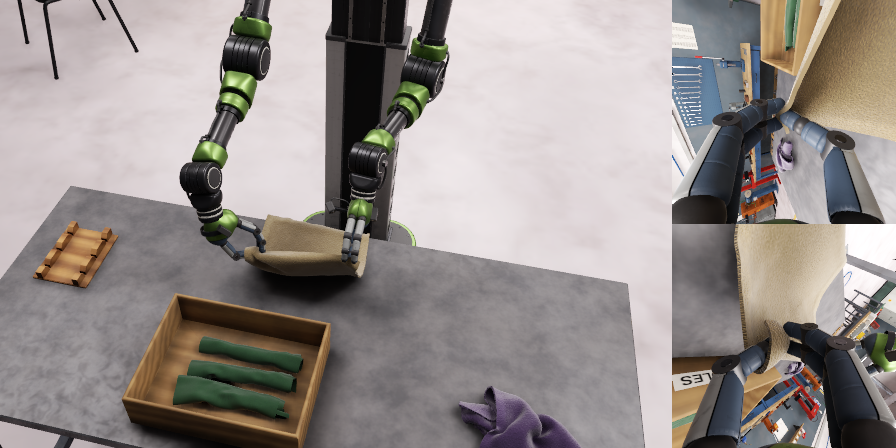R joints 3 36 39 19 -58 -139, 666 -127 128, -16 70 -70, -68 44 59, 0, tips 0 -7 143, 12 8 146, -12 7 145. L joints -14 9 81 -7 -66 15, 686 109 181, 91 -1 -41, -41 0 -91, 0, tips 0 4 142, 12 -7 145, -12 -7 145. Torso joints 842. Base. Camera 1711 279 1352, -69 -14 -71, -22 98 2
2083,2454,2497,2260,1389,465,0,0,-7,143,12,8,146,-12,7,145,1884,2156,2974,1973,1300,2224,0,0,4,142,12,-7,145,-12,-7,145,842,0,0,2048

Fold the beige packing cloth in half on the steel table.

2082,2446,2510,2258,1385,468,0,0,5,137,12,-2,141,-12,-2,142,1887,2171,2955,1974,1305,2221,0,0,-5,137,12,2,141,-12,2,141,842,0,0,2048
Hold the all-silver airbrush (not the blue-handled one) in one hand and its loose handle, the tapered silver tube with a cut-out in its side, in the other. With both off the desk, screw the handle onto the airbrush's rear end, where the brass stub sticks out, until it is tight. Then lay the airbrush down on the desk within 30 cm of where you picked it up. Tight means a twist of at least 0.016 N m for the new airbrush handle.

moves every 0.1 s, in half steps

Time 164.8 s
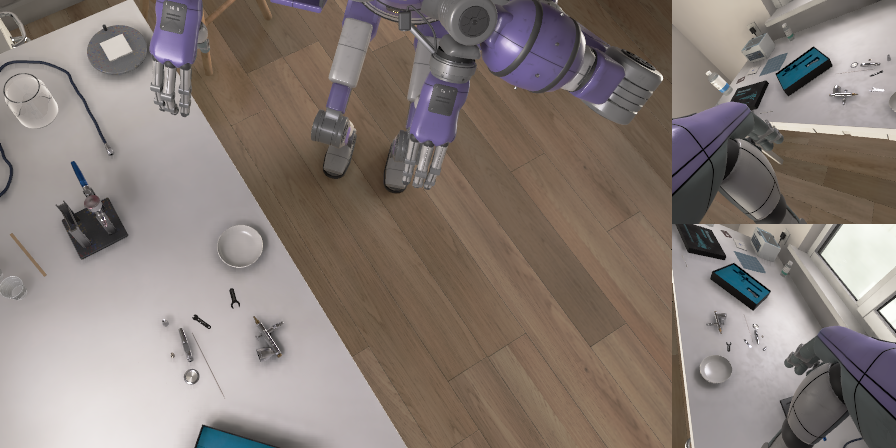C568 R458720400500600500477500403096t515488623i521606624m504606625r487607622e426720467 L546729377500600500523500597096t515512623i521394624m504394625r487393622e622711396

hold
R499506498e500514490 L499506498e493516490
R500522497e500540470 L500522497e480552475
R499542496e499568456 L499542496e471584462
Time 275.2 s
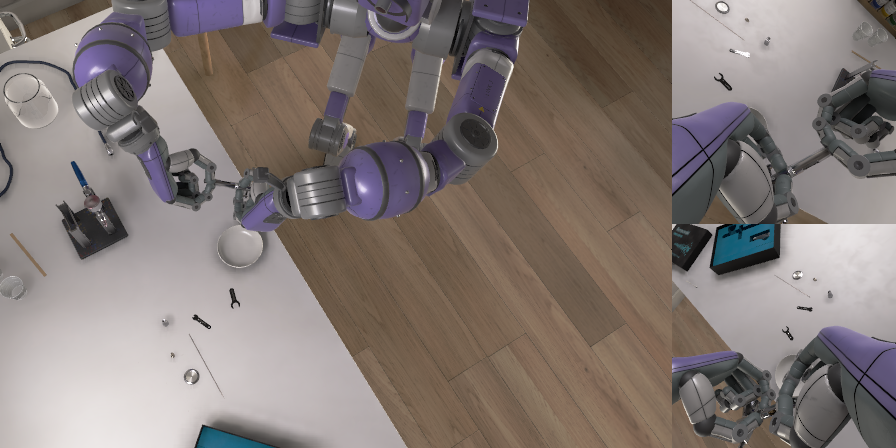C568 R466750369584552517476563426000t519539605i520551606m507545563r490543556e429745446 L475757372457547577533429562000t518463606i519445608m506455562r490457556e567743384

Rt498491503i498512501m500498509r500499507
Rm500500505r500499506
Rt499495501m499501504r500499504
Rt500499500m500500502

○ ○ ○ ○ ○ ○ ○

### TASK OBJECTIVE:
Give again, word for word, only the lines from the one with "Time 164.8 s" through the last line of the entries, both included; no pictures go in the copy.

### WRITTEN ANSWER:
Time 164.8 s
C568 R458720400500600500477500403096t515488623i521606624m504606625r487607622e426720467 L546729377500600500523500597096t515512623i521394624m504394625r487393622e622711396

hold
R499506498e500514490 L499506498e493516490
R500522497e500540470 L500522497e480552475
R499542496e499568456 L499542496e471584462
Time 275.2 s
C568 R466750369584552517476563426000t519539605i520551606m507545563r490543556e429745446 L475757372457547577533429562000t518463606i519445608m506455562r490457556e567743384

Rt498491503i498512501m500498509r500499507
Rm500500505r500499506
Rt499495501m499501504r500499504
Rt500499500m500500502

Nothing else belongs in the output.